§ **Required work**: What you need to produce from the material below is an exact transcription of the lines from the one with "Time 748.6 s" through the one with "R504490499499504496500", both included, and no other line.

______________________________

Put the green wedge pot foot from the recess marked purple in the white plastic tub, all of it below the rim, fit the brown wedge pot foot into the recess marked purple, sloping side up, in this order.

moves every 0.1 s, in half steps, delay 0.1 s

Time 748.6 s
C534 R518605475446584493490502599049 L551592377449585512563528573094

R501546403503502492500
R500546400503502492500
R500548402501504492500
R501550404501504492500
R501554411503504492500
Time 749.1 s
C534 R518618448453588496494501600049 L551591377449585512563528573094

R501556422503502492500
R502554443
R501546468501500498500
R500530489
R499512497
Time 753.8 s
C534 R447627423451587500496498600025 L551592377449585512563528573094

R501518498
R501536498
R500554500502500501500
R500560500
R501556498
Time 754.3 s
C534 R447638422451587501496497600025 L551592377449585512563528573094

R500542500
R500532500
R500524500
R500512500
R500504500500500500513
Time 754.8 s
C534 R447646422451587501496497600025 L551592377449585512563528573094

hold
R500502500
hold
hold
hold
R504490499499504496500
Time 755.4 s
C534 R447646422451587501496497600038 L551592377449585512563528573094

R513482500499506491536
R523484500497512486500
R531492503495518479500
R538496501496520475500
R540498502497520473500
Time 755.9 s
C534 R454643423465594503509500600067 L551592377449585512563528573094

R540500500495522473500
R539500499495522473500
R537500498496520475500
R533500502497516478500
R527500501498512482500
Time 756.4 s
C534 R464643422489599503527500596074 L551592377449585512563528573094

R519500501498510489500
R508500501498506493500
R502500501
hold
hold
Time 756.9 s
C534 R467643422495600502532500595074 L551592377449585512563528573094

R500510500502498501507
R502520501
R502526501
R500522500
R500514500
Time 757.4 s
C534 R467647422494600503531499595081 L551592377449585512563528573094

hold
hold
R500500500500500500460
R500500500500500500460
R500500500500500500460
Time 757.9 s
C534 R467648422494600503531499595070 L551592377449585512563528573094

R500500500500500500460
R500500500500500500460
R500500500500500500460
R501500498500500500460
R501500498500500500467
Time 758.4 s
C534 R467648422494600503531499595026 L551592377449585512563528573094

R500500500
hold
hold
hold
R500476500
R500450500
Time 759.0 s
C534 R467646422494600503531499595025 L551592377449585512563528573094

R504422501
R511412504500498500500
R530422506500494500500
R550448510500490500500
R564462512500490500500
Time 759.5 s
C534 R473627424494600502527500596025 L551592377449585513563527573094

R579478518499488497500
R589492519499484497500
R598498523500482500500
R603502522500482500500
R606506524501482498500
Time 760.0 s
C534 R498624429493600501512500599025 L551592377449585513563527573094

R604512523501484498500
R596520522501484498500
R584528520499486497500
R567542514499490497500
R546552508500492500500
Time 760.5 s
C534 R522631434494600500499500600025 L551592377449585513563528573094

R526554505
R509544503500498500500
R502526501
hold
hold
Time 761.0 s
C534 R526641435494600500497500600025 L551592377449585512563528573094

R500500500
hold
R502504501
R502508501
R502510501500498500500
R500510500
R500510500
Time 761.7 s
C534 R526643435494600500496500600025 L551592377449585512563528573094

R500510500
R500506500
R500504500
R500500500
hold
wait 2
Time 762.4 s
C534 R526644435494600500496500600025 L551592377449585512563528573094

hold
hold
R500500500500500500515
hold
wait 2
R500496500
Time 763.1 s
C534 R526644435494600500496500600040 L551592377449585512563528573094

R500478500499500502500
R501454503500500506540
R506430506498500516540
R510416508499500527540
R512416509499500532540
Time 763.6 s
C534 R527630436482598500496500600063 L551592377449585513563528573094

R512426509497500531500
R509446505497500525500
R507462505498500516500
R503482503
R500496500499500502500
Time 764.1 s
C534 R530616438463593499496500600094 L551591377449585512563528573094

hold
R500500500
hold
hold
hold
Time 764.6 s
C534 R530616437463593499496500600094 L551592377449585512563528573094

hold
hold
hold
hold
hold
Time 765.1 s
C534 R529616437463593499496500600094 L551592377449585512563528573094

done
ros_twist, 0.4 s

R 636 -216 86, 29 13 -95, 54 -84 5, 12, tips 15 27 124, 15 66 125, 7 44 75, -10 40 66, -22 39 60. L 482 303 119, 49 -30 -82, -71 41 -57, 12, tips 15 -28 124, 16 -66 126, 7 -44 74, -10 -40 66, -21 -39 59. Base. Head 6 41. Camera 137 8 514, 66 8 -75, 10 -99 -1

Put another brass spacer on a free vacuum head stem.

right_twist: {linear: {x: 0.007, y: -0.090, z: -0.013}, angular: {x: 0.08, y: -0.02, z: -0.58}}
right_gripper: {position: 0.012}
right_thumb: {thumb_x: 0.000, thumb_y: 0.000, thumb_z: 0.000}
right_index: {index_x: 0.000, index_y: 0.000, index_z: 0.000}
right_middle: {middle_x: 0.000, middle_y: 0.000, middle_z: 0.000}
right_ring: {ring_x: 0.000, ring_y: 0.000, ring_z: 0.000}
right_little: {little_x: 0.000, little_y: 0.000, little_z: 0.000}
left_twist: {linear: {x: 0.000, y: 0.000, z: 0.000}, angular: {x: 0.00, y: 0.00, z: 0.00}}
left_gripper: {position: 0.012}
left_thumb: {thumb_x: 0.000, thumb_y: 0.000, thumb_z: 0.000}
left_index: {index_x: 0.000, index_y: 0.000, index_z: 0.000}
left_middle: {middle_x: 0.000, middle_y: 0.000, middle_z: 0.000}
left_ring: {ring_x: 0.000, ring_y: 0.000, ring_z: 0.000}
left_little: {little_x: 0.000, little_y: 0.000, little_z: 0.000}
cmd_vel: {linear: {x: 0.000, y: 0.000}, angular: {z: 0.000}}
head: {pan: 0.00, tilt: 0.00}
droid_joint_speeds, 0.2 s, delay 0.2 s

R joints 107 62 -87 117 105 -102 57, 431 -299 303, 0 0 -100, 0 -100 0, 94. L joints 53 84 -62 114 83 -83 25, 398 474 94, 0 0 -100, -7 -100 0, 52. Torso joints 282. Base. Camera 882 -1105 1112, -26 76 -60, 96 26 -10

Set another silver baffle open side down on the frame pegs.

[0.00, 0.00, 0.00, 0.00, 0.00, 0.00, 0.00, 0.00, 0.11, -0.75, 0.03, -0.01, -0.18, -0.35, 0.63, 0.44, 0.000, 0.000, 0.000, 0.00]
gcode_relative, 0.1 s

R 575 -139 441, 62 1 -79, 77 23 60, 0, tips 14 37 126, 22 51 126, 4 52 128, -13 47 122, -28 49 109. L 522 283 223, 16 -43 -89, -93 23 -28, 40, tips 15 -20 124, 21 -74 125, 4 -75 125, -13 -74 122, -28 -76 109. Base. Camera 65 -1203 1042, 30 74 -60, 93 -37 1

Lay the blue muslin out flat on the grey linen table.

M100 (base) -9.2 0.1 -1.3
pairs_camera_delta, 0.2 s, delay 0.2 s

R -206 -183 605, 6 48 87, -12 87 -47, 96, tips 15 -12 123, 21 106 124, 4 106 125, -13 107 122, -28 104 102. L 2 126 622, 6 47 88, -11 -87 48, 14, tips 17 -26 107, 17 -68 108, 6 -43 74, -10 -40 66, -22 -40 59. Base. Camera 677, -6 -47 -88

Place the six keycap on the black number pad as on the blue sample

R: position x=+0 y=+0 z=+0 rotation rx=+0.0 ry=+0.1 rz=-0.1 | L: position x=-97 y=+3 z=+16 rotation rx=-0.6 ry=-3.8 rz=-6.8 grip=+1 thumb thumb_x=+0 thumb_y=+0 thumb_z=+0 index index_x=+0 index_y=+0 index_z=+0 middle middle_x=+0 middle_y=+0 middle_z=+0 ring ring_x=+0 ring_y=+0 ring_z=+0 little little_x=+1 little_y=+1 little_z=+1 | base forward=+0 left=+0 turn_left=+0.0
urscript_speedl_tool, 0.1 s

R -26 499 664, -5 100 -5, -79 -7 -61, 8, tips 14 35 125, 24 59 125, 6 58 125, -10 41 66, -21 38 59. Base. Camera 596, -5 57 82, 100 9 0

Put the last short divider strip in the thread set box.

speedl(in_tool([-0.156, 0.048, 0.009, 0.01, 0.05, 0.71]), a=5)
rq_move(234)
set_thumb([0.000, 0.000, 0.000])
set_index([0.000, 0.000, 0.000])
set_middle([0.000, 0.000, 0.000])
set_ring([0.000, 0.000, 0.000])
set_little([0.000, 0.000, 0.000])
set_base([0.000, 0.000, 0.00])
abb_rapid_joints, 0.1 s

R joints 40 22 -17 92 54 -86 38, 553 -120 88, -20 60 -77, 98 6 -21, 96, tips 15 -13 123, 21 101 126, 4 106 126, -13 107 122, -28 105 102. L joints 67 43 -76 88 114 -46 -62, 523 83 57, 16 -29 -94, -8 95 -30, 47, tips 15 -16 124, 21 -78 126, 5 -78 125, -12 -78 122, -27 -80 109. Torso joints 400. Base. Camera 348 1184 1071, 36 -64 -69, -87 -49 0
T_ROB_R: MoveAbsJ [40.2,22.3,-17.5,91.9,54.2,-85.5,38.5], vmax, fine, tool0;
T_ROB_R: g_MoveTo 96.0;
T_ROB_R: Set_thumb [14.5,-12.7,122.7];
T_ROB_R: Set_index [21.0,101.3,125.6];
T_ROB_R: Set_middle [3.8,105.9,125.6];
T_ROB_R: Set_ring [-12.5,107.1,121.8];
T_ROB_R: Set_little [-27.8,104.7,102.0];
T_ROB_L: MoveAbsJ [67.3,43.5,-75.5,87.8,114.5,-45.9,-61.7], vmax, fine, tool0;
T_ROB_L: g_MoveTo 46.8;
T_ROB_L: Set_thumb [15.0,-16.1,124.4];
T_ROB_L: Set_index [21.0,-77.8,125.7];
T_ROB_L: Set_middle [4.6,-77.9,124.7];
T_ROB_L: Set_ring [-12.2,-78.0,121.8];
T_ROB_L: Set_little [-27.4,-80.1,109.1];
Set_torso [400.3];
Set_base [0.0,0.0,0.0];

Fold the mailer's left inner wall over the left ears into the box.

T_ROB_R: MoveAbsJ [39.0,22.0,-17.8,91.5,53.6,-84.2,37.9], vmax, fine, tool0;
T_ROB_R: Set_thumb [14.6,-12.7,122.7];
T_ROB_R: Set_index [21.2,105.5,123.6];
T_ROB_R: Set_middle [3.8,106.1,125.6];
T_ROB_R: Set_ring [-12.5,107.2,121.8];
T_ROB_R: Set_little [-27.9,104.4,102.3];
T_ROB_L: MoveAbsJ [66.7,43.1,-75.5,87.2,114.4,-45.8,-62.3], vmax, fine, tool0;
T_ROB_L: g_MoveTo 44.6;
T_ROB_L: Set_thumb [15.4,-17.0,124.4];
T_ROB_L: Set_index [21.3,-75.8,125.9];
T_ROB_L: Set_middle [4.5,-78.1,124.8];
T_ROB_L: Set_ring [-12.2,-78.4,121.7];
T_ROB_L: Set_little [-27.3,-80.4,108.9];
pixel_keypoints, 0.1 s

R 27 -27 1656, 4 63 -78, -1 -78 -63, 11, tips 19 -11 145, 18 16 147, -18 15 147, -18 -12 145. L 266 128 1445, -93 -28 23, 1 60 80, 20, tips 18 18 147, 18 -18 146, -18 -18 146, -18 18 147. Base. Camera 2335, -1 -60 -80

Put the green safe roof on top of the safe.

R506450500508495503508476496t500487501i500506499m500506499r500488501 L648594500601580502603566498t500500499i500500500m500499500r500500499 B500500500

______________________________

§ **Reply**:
Time 748.6 s
C534 R518605475446584493490502599049 L551592377449585512563528573094

R501546403503502492500
R500546400503502492500
R500548402501504492500
R501550404501504492500
R501554411503504492500
Time 749.1 s
C534 R518618448453588496494501600049 L551591377449585512563528573094

R501556422503502492500
R502554443
R501546468501500498500
R500530489
R499512497
Time 753.8 s
C534 R447627423451587500496498600025 L551592377449585512563528573094

R501518498
R501536498
R500554500502500501500
R500560500
R501556498
Time 754.3 s
C534 R447638422451587501496497600025 L551592377449585512563528573094

R500542500
R500532500
R500524500
R500512500
R500504500500500500513
Time 754.8 s
C534 R447646422451587501496497600025 L551592377449585512563528573094

hold
R500502500
hold
hold
hold
R504490499499504496500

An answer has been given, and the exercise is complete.